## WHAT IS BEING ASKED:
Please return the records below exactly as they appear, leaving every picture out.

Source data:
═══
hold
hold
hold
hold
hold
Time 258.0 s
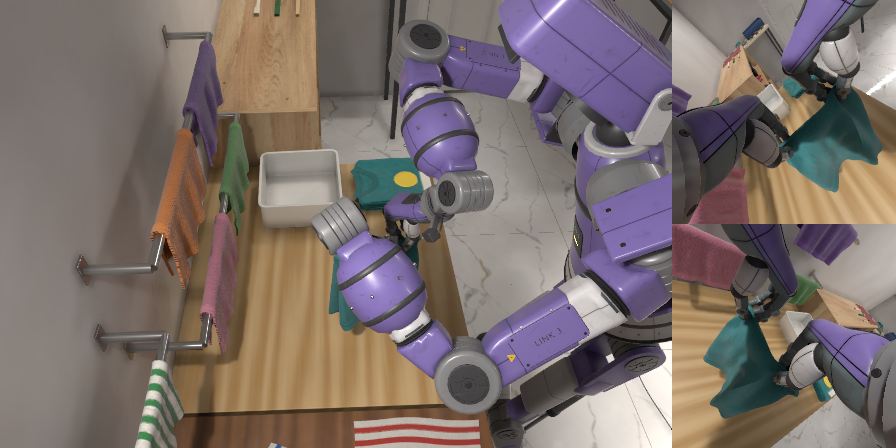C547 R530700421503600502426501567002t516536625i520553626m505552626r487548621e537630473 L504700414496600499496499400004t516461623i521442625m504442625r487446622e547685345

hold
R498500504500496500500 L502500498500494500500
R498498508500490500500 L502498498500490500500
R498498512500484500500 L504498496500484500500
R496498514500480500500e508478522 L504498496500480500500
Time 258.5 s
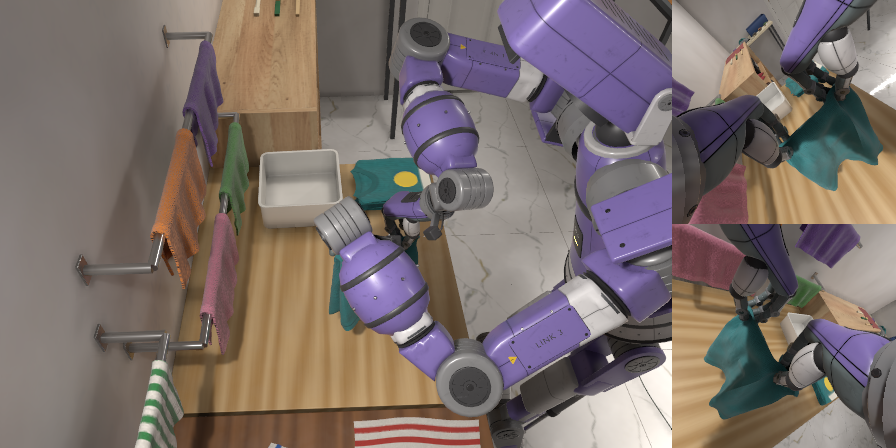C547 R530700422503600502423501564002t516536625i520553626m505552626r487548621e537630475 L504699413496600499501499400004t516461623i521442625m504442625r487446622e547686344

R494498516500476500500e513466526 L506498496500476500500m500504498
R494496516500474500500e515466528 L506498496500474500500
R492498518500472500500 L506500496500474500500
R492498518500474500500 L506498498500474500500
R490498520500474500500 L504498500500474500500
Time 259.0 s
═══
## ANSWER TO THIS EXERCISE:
hold
hold
hold
hold
hold
Time 258.0 s
C547 R530700421503600502426501567002t516536625i520553626m505552626r487548621e537630473 L504700414496600499496499400004t516461623i521442625m504442625r487446622e547685345

hold
R498500504500496500500 L502500498500494500500
R498498508500490500500 L502498498500490500500
R498498512500484500500 L504498496500484500500
R496498514500480500500e508478522 L504498496500480500500
Time 258.5 s
C547 R530700422503600502423501564002t516536625i520553626m505552626r487548621e537630475 L504699413496600499501499400004t516461623i521442625m504442625r487446622e547686344

R494498516500476500500e513466526 L506498496500476500500m500504498
R494496516500474500500e515466528 L506498496500474500500
R492498518500472500500 L506500496500474500500
R492498518500474500500 L506498498500474500500
R490498520500474500500 L504498500500474500500
Time 259.0 s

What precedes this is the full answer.